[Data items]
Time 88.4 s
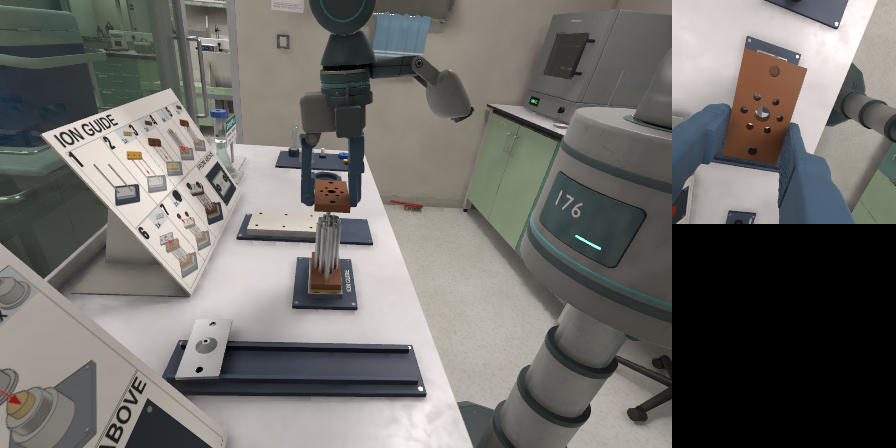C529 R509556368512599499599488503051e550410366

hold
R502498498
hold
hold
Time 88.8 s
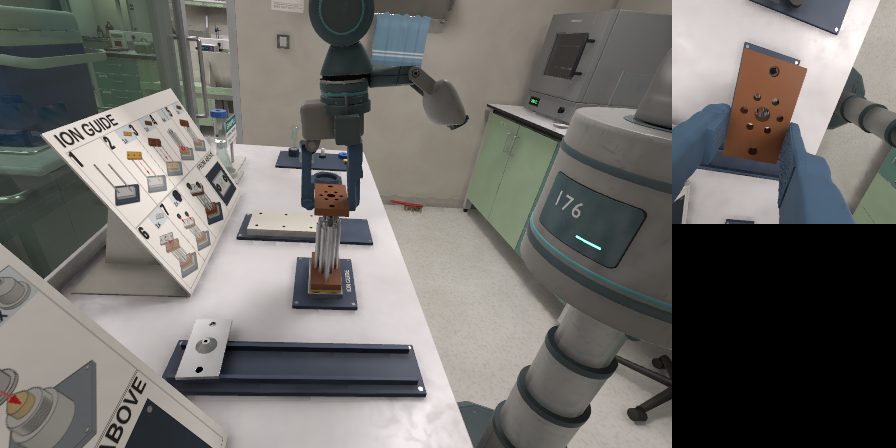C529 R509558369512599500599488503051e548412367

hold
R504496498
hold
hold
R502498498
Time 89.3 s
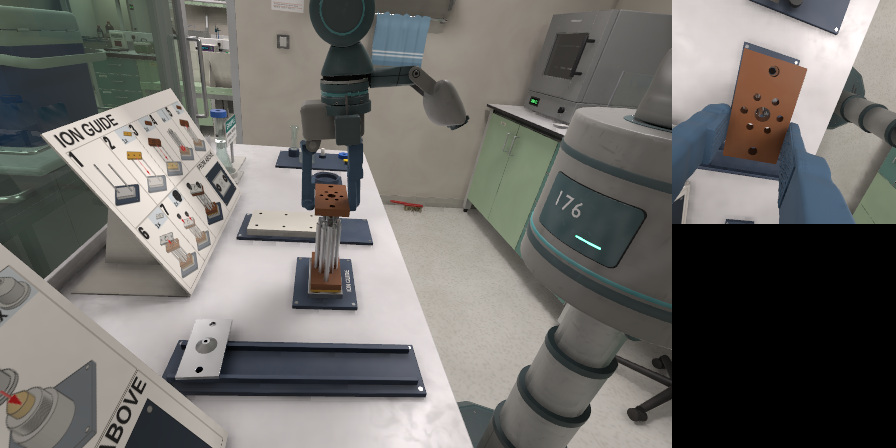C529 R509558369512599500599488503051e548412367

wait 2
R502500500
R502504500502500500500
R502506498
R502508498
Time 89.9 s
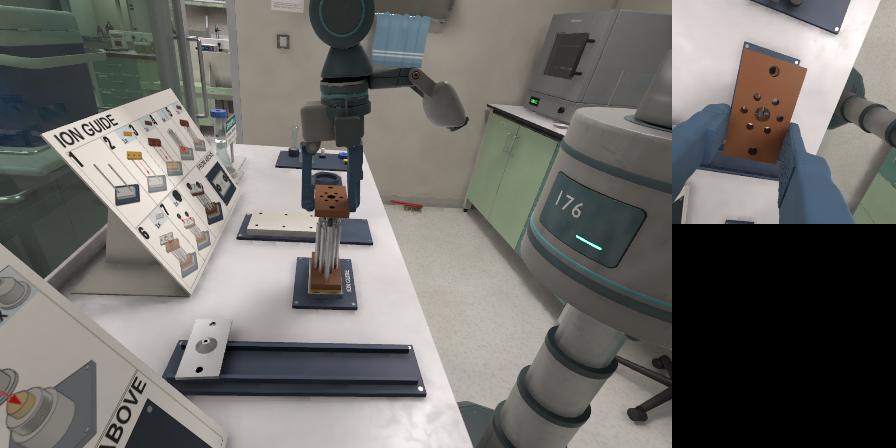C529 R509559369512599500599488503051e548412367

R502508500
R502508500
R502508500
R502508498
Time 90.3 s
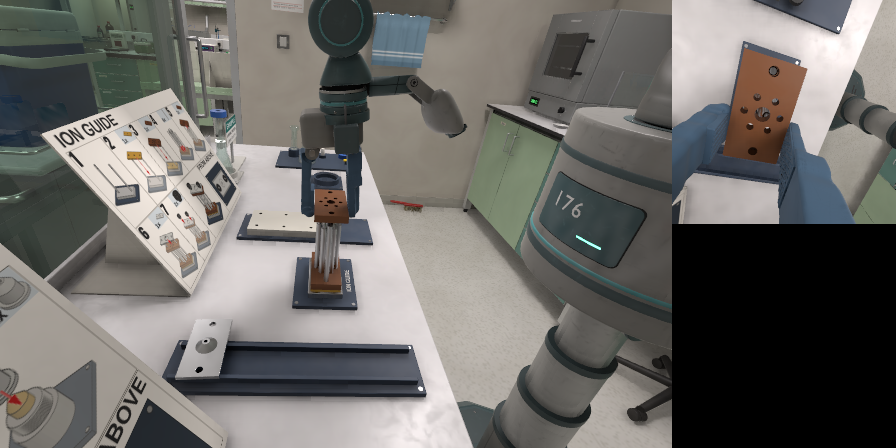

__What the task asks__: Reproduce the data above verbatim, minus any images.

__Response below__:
Time 88.4 s
C529 R509556368512599499599488503051e550410366

hold
R502498498
hold
hold
Time 88.8 s
C529 R509558369512599500599488503051e548412367

hold
R504496498
hold
hold
R502498498
Time 89.3 s
C529 R509558369512599500599488503051e548412367

wait 2
R502500500
R502504500502500500500
R502506498
R502508498
Time 89.9 s
C529 R509559369512599500599488503051e548412367

R502508500
R502508500
R502508500
R502508498
Time 90.3 s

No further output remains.